On Friday, 10 August 2012 at 22:01:46 UTC, Walter Bright wrote:
It catches only a subset of these at compile time. I can craft
any number of ways of getting it to miss diagnosing it.
Consider this one:
float z;
if (condition1)
z = 5;
... lotsa code ...
if (condition2)
z++;
To diagnose this correctly, the static analyzer would have to
determine that condition1 produces the same result as
condition2, or not. This is impossible to prove. So the static
analyzer either gives up and lets it pass, or issues an
incorrect diagnostic. So our intrepid programmer is forced to
write:
float z = 0;
if (condition1)
z = 5;
... lotsa code ...
if (condition2)
z++;
Now, as it may turn out, for your algorithm the value "0" is an
out-of-range, incorrect value.

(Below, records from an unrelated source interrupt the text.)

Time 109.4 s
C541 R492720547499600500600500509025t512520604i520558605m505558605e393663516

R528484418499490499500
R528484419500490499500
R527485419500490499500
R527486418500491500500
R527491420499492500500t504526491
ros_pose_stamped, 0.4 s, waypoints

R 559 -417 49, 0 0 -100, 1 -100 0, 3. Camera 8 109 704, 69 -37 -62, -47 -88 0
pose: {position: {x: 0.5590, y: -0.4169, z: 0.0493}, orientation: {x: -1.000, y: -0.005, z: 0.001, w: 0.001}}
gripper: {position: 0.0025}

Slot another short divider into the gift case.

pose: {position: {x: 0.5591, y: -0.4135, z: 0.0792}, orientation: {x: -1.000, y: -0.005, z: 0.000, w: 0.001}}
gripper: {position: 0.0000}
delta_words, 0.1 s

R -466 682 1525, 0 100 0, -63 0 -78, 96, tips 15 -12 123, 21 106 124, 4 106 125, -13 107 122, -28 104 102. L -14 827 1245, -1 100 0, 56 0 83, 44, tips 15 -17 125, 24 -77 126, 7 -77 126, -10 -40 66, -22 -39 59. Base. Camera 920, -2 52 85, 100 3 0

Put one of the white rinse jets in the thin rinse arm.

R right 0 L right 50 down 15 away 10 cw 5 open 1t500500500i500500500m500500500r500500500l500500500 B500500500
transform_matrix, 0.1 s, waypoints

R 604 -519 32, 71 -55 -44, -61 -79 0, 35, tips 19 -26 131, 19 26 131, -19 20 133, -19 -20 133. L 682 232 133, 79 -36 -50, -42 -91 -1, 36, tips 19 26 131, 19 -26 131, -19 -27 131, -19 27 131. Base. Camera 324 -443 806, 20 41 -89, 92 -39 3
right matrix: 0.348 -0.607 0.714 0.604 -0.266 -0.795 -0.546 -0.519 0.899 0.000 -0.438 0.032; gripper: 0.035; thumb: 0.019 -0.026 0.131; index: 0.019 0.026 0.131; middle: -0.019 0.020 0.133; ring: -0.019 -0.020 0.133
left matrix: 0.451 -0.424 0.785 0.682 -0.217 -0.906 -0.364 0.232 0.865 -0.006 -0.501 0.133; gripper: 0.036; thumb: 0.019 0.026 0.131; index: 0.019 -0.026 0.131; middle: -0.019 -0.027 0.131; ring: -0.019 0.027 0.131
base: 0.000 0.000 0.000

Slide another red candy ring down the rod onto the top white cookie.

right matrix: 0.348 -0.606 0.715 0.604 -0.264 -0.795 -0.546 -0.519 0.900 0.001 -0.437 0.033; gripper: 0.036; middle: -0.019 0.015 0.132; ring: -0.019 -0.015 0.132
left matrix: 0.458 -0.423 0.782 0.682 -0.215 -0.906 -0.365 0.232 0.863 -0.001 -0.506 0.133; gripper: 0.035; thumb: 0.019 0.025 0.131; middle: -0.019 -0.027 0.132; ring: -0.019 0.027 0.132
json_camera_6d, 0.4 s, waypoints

Not a problem as it is a dead
assignment, right?
But then the maintenance programmer comes along and changes
condition1 so it is not always the same as condition2, and now
the z++ sees the invalid "0" value sometimes, and a silent bug
is introduced.
This bug will not remain undetected with the default NaN
initialization.
The compiler in languages like C# doesn't try to prove that the
variable is NOT set and then emits an error. It tries to prove
that the variable IS set, and if it can't prove that, it's an
error.
It's not an incorrect diagnostic, it does exactly what it's
supposed to do and the programmer has to be explicit when one
takes on the responsibility of initialization. I don't see
anybody complaining about this feature in C#, most experienced C#
programmers I've talked to love it (I much prefer it too).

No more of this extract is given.